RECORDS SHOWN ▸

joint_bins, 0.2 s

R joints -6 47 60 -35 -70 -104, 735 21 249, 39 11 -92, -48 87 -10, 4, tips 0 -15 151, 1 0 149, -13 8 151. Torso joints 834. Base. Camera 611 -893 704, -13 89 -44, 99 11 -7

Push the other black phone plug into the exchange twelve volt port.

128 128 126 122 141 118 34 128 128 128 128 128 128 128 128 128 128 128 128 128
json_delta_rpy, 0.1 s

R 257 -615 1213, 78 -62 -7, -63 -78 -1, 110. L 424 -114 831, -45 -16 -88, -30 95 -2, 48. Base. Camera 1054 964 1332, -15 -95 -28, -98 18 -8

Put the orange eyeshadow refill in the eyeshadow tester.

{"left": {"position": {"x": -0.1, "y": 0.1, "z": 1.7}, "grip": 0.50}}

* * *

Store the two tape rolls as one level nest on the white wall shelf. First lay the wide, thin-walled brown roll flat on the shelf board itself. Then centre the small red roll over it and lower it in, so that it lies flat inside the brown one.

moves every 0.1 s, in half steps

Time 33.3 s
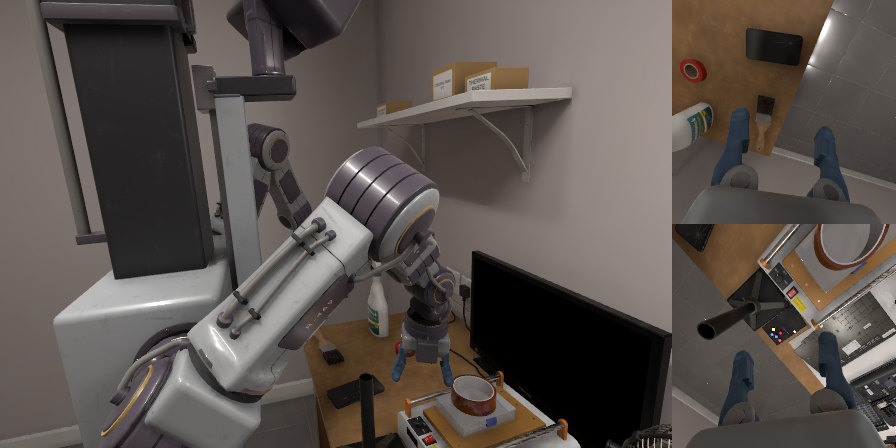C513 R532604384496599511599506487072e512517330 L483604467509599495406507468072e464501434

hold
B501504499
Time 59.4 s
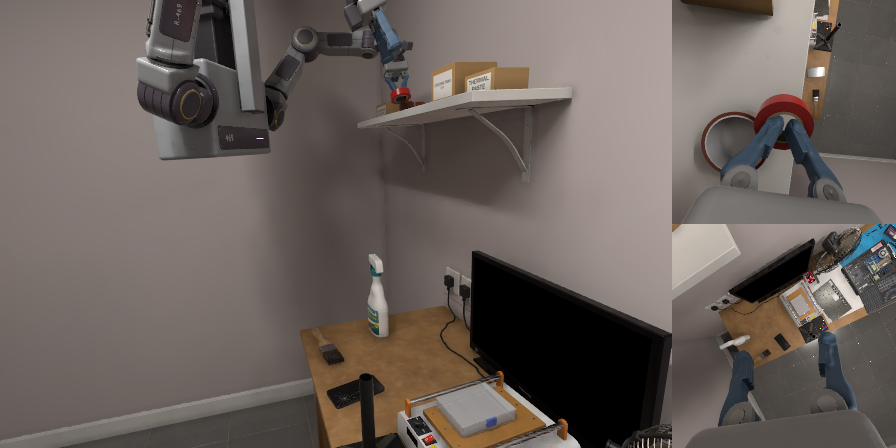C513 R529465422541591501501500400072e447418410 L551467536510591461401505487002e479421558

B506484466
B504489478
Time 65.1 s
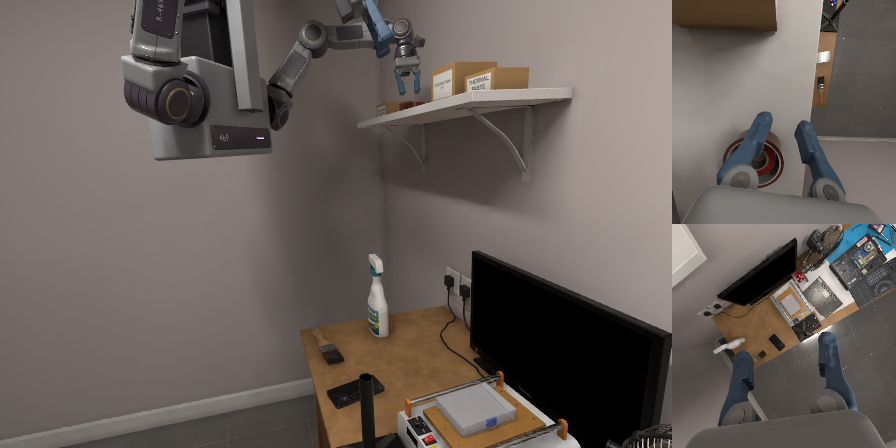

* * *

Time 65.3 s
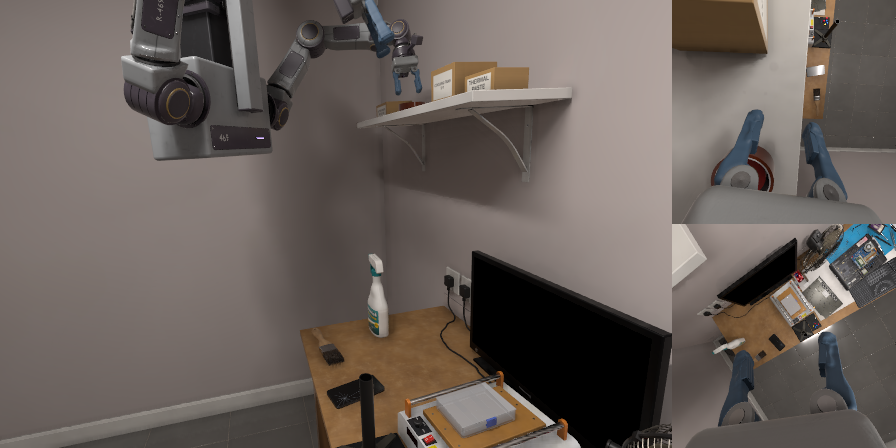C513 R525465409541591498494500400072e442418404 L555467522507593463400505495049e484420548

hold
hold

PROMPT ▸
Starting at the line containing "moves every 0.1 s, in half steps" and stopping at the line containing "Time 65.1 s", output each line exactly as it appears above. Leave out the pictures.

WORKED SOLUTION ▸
moves every 0.1 s, in half steps

Time 33.3 s
C513 R532604384496599511599506487072e512517330 L483604467509599495406507468072e464501434

hold
B501504499
Time 59.4 s
C513 R529465422541591501501500400072e447418410 L551467536510591461401505487002e479421558

B506484466
B504489478
Time 65.1 s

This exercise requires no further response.